MICHAEL NASKI, M.D., Ph.D.
Assistant Professor
Phone 210-567-4126
FAX 210-567-4819
e-mail: naski@pathology.uthscsa.edu
Degrees
1990, Ph.D., University of Michigan
1991, MD, University of Michigan
Postdoctoral Training
1992-96, House Officer, Anatomic Pathology, Barnes Hospital/Washington University
1994-98, Postdoctoral Fellow, Washington University
1998-99, Surgical Pathology Fellow, Barnes Hospital/Washington University
Description of Research
A template constructed of cartilage defines the pattern of the vertebrate skeleton.

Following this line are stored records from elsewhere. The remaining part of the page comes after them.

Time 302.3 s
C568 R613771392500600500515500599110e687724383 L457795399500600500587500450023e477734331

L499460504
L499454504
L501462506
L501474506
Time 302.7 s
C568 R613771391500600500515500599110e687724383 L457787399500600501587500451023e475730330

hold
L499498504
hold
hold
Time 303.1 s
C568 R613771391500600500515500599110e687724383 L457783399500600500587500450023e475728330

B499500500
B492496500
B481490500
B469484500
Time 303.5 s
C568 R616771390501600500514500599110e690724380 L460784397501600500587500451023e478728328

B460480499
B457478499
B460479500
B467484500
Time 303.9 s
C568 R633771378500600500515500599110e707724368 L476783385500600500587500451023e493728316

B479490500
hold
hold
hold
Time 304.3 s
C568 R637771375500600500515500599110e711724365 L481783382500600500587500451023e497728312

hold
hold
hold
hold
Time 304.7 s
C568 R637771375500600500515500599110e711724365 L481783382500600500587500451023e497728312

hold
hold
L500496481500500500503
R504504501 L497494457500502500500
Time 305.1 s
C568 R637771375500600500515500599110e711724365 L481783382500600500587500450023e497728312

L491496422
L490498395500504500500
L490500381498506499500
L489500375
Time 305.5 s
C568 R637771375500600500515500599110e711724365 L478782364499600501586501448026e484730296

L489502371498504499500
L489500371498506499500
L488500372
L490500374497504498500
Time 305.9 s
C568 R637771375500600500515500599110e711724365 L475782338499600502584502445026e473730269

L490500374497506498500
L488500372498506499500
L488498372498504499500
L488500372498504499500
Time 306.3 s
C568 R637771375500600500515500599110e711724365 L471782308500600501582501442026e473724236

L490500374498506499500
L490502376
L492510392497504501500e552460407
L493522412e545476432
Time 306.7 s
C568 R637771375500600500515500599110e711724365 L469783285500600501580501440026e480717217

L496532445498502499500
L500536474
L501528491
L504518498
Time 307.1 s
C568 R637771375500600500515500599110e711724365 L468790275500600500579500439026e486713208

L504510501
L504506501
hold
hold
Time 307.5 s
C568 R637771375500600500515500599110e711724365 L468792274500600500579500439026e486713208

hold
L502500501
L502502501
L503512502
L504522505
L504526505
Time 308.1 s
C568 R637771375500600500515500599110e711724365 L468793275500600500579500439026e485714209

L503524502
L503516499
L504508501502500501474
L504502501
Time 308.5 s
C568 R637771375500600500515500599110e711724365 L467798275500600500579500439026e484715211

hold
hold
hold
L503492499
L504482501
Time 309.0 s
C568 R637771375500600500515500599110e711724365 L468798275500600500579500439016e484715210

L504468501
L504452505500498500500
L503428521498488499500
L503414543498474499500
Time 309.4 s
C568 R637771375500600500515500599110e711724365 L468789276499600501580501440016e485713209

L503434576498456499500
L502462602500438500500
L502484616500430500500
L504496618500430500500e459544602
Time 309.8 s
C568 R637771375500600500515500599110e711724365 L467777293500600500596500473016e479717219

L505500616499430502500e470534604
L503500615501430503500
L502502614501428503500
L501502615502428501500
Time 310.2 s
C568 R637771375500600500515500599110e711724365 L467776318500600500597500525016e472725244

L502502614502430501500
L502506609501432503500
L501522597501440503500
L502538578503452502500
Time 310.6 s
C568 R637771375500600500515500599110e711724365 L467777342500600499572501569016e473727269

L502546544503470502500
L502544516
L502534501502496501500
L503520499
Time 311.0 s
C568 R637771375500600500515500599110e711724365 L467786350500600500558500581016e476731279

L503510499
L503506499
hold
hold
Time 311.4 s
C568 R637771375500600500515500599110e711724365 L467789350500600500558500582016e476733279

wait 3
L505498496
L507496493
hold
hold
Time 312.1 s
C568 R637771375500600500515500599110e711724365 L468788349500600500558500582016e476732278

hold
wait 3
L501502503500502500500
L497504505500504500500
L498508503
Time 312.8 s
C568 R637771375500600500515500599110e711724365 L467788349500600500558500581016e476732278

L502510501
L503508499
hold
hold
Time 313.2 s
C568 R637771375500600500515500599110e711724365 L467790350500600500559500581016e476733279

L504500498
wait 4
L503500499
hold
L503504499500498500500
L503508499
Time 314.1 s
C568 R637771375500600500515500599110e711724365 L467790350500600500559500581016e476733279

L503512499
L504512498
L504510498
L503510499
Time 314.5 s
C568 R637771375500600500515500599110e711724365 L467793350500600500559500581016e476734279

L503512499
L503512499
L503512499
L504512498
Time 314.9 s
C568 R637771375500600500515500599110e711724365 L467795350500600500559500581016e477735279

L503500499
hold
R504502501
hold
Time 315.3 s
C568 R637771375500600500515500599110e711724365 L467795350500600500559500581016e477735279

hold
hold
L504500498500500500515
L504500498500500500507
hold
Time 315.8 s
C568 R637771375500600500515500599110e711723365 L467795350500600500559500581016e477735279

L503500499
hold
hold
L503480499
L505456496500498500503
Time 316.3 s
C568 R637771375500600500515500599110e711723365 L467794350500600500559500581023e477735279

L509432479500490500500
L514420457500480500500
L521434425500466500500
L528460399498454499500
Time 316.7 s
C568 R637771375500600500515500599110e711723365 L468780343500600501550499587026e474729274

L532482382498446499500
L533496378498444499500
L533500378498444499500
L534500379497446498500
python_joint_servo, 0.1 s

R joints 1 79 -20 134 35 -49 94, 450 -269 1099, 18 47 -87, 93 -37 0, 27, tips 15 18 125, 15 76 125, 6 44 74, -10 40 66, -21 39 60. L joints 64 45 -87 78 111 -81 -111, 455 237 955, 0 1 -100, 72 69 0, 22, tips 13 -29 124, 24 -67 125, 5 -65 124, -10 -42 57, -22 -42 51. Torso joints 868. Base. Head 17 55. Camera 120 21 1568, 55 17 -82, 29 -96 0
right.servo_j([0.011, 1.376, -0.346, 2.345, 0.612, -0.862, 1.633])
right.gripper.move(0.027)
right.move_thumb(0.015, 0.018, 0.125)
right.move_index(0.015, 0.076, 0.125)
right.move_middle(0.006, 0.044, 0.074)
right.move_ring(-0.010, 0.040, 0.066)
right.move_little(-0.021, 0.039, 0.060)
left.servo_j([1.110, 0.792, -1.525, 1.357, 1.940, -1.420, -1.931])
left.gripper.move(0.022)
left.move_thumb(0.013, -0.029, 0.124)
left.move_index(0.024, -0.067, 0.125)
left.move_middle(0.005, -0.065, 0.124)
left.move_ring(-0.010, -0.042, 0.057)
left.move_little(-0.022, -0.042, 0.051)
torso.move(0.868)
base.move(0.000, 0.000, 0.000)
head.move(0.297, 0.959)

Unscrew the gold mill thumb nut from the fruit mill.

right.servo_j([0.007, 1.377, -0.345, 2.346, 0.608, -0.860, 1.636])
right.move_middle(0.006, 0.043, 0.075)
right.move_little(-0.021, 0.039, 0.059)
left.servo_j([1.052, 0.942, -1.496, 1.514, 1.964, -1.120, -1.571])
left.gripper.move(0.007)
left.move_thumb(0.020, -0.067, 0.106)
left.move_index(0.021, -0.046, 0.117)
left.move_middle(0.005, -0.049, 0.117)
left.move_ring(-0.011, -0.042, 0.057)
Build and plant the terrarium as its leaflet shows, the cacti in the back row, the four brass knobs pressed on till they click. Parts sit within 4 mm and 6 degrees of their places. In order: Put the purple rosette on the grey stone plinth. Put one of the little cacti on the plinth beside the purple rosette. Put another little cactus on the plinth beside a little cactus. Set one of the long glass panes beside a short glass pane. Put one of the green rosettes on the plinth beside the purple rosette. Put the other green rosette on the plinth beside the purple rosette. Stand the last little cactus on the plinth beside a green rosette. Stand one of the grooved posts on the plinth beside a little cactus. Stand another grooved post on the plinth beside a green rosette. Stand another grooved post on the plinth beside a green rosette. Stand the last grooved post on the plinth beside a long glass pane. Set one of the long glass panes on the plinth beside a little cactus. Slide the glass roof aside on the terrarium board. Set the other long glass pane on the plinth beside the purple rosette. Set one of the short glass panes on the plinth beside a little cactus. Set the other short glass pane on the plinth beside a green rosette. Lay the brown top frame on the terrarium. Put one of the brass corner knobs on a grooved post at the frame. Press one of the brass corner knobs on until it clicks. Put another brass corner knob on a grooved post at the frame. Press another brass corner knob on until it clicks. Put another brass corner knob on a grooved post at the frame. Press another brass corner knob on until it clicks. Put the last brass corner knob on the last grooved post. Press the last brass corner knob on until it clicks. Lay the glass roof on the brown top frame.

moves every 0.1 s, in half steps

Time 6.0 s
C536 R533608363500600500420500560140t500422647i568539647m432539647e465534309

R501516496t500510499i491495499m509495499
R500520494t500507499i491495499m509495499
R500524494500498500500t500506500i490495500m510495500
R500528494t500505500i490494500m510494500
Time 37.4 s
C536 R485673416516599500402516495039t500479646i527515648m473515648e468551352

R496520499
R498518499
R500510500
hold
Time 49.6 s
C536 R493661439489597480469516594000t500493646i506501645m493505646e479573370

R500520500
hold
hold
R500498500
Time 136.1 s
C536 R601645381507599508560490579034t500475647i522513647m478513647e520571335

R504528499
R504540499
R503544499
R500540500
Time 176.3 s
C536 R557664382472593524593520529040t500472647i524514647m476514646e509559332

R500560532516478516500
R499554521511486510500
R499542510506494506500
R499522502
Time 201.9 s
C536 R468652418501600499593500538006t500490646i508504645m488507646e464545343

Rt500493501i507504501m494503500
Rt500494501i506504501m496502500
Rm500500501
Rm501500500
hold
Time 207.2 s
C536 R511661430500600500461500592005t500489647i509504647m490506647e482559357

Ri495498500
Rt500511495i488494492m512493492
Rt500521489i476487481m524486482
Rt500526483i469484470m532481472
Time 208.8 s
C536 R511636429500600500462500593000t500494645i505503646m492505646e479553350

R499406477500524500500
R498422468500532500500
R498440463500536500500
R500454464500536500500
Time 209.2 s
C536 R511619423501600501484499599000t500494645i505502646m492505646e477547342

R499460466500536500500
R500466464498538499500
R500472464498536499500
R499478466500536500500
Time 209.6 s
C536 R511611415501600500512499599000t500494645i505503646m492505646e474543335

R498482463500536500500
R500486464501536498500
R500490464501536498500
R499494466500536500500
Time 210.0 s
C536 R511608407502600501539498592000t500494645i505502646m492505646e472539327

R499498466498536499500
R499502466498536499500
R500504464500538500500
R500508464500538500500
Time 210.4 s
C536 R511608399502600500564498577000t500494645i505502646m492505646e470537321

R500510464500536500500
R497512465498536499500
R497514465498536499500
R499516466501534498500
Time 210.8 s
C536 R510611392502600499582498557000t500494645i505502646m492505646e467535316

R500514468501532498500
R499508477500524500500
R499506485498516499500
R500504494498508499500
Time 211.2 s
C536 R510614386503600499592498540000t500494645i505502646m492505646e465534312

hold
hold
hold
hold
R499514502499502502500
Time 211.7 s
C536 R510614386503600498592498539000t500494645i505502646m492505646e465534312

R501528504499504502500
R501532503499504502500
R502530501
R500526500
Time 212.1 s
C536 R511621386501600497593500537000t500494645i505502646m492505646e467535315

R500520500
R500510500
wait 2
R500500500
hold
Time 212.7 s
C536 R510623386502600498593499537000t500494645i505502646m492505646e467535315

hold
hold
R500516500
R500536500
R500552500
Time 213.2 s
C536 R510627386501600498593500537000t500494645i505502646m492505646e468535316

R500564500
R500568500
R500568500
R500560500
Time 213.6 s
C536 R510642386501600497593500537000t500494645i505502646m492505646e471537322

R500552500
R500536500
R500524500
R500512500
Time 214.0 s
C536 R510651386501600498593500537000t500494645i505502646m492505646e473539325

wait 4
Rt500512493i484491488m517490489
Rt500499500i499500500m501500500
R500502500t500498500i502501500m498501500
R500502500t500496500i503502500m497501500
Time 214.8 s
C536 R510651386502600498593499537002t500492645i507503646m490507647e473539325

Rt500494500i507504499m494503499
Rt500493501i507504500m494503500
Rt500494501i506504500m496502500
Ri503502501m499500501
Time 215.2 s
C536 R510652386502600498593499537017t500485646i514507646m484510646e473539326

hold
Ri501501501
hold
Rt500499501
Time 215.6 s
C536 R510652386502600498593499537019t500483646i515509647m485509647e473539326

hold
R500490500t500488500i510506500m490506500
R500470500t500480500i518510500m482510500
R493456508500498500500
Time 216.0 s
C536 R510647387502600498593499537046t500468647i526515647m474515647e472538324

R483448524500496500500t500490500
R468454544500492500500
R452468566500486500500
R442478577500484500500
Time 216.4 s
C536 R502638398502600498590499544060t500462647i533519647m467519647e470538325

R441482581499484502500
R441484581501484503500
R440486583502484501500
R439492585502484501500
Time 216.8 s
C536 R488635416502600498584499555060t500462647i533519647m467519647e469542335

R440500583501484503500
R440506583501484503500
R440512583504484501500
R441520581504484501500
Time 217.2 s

Mesenchymal cells under the control of regional morphogenetic and proliferative cues
coalesce and secrete an extracellular matrix that forms this template. As the cells
aggregate, those at the center become surrounded by an extracellular matrix and
differentiate into chondrocytes.
Our continuing objective is to understand the pathways that regulate the
differentiation of mesenchymal cells to the chondrocyte lineage and the differentiation of
chondrocytes during the process of endochondral bone growth. To better understand
these pathways of cell differentiation, we are examining the transcriptional control of
chondrocyte-specific gene expression. We hypothesize that there are concerted
transcriptional pathways controlling chondrocyte differentiation and that these pathways
act on chondrocyte specific genes like fibroblast growth factor receptor 3 (FGFR3) and
aggrecan. The expression of both genes is initiated early and maintained throughout the
cascade of chondrocyte differentiation. Thus they are likely targets for transcriptional
pathways of chondrogenesis. We have found that the MADS box transcription factor,
serum response factor, is an important determinant of FGFR3 gene expression. We are
currently characterizing its interactions with other transcriptional regulators of FGFR3.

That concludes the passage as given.